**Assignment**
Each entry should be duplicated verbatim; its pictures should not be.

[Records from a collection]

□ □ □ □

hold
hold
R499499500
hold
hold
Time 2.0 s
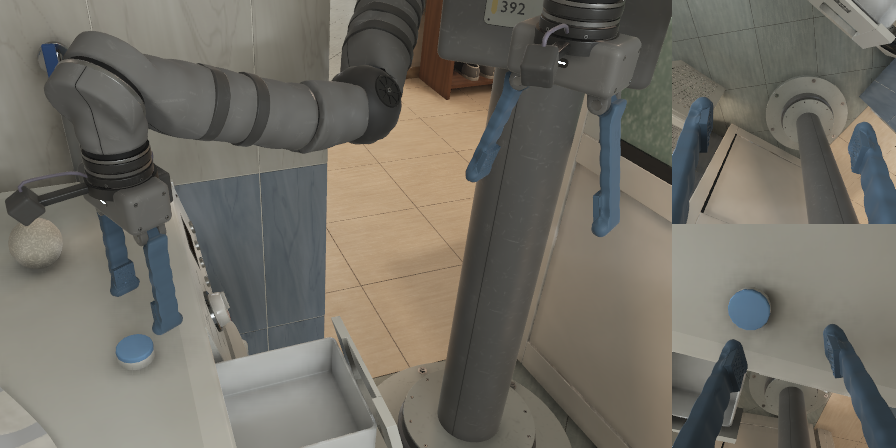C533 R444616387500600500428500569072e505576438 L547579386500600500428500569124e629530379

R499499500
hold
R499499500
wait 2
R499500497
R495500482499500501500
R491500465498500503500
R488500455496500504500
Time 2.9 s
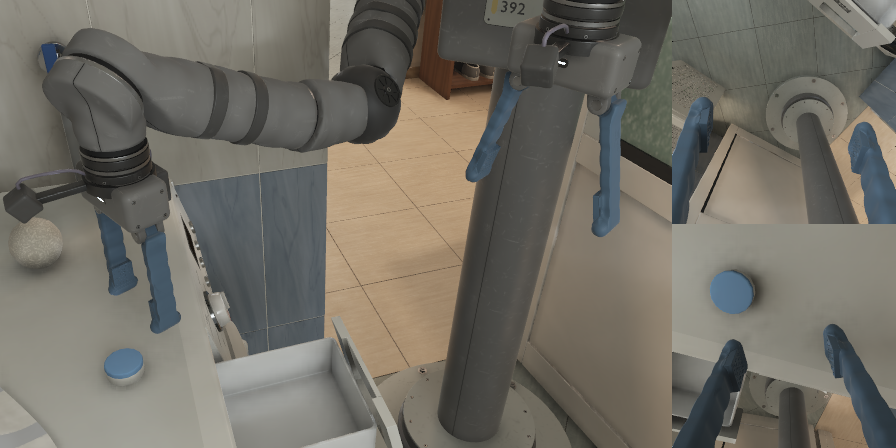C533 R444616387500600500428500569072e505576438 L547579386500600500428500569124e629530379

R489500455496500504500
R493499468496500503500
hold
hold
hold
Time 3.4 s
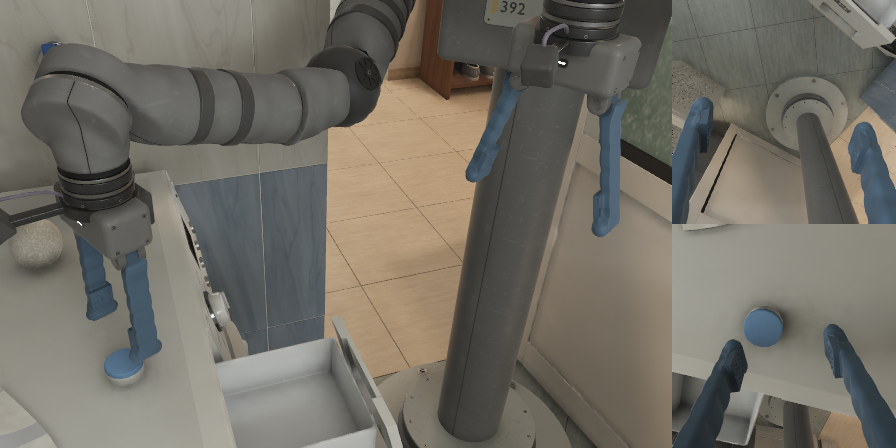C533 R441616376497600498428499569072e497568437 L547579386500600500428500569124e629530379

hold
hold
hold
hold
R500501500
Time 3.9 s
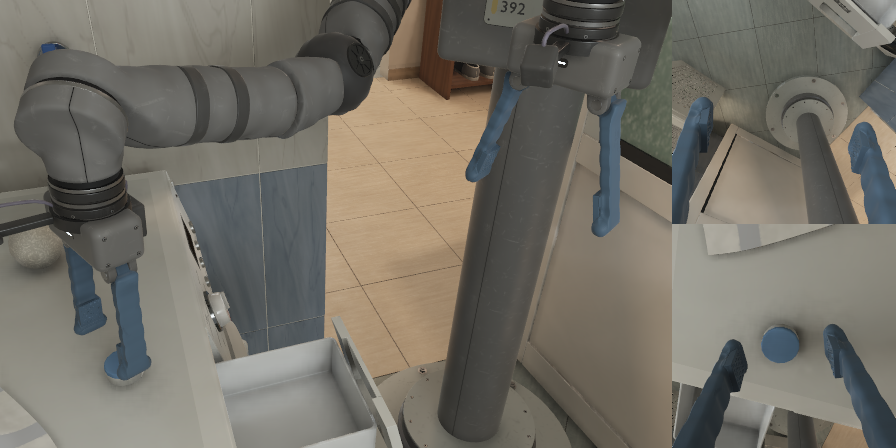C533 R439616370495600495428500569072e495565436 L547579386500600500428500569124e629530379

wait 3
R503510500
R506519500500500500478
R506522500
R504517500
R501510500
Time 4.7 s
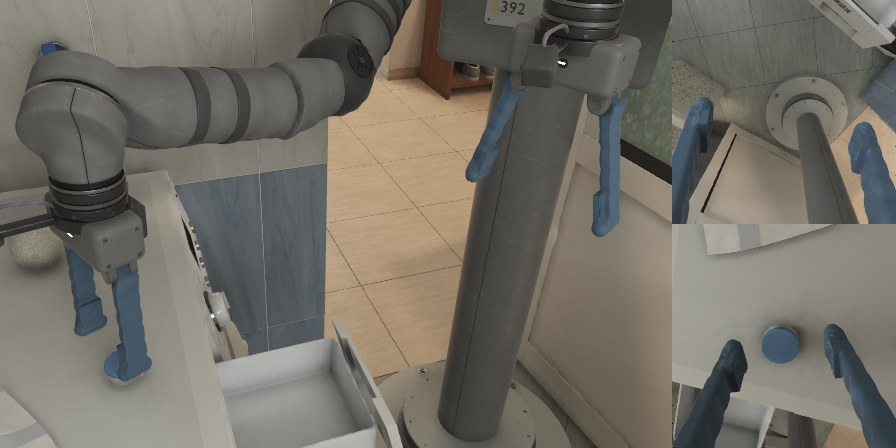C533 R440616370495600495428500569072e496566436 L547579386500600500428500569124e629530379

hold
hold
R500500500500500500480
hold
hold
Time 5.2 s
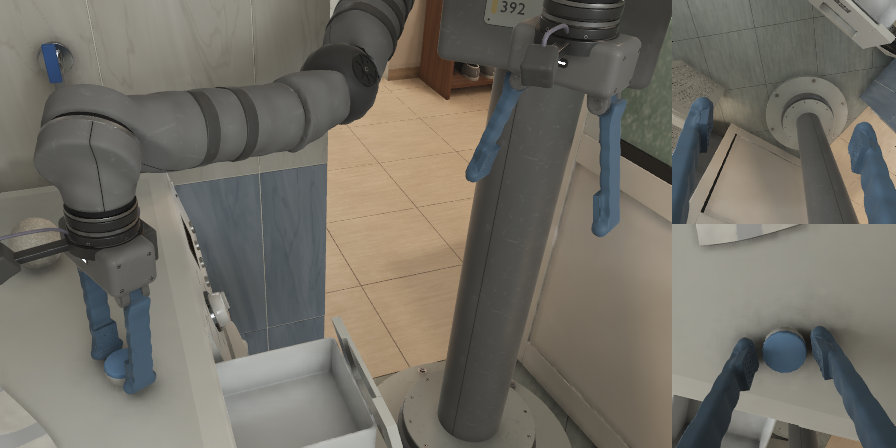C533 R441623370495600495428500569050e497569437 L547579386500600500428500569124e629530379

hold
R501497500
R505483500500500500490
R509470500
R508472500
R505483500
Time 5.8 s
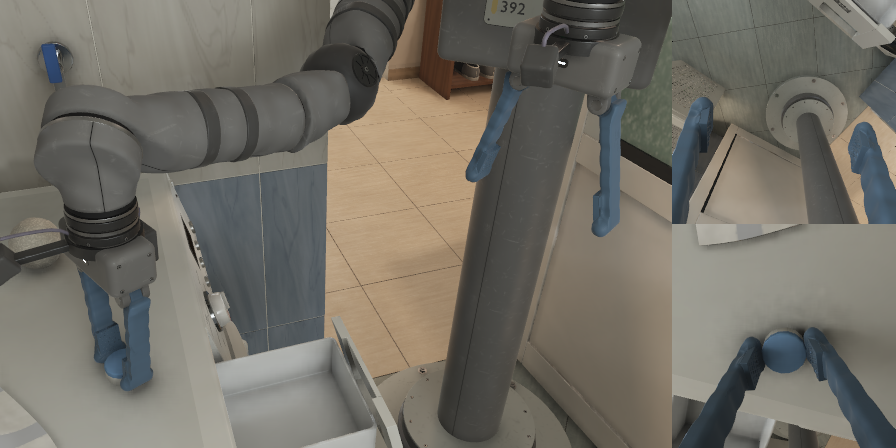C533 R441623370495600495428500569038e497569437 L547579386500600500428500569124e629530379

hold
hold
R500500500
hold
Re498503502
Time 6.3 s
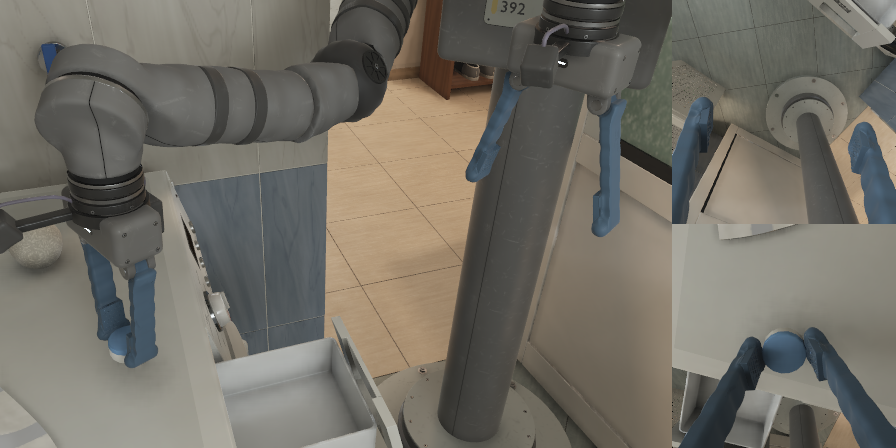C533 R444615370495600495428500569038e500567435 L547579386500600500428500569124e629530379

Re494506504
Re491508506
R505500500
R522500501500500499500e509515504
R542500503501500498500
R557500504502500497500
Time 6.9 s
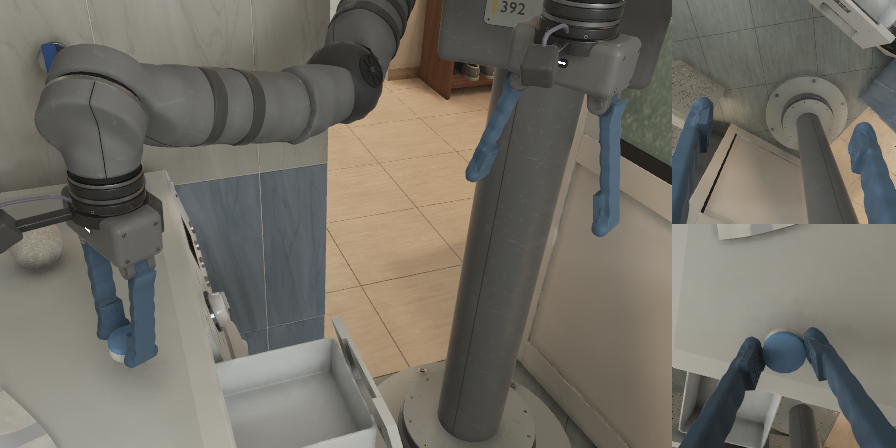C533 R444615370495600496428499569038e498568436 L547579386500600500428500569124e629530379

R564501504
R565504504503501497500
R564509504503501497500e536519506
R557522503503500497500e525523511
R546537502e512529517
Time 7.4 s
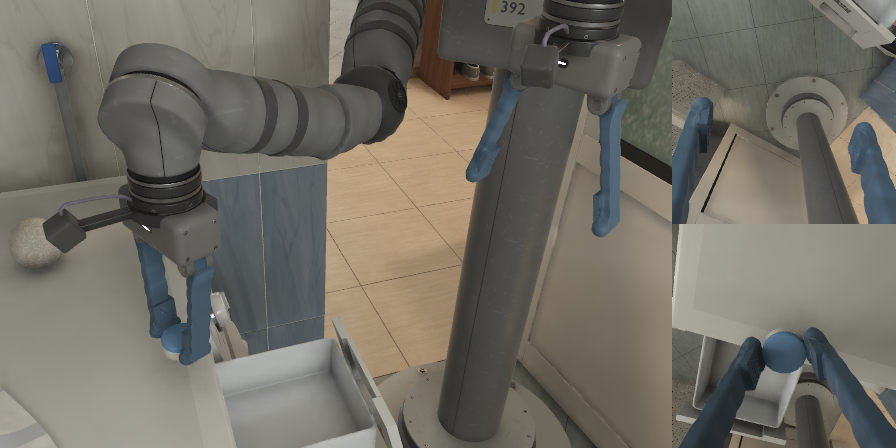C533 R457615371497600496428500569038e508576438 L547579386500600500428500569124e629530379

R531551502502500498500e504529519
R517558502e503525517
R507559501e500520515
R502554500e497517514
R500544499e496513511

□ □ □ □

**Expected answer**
hold
hold
R499499500
hold
hold
Time 2.0 s
C533 R444616387500600500428500569072e505576438 L547579386500600500428500569124e629530379

R499499500
hold
R499499500
wait 2
R499500497
R495500482499500501500
R491500465498500503500
R488500455496500504500
Time 2.9 s
C533 R444616387500600500428500569072e505576438 L547579386500600500428500569124e629530379

R489500455496500504500
R493499468496500503500
hold
hold
hold
Time 3.4 s
C533 R441616376497600498428499569072e497568437 L547579386500600500428500569124e629530379

hold
hold
hold
hold
R500501500
Time 3.9 s
C533 R439616370495600495428500569072e495565436 L547579386500600500428500569124e629530379

wait 3
R503510500
R506519500500500500478
R506522500
R504517500
R501510500
Time 4.7 s
C533 R440616370495600495428500569072e496566436 L547579386500600500428500569124e629530379

hold
hold
R500500500500500500480
hold
hold
Time 5.2 s
C533 R441623370495600495428500569050e497569437 L547579386500600500428500569124e629530379

hold
R501497500
R505483500500500500490
R509470500
R508472500
R505483500
Time 5.8 s
C533 R441623370495600495428500569038e497569437 L547579386500600500428500569124e629530379

hold
hold
R500500500
hold
Re498503502
Time 6.3 s
C533 R444615370495600495428500569038e500567435 L547579386500600500428500569124e629530379

Re494506504
Re491508506
R505500500
R522500501500500499500e509515504
R542500503501500498500
R557500504502500497500
Time 6.9 s
C533 R444615370495600496428499569038e498568436 L547579386500600500428500569124e629530379

R564501504
R565504504503501497500
R564509504503501497500e536519506
R557522503503500497500e525523511
R546537502e512529517
Time 7.4 s
C533 R457615371497600496428500569038e508576438 L547579386500600500428500569124e629530379

R531551502502500498500e504529519
R517558502e503525517
R507559501e500520515
R502554500e497517514
R500544499e496513511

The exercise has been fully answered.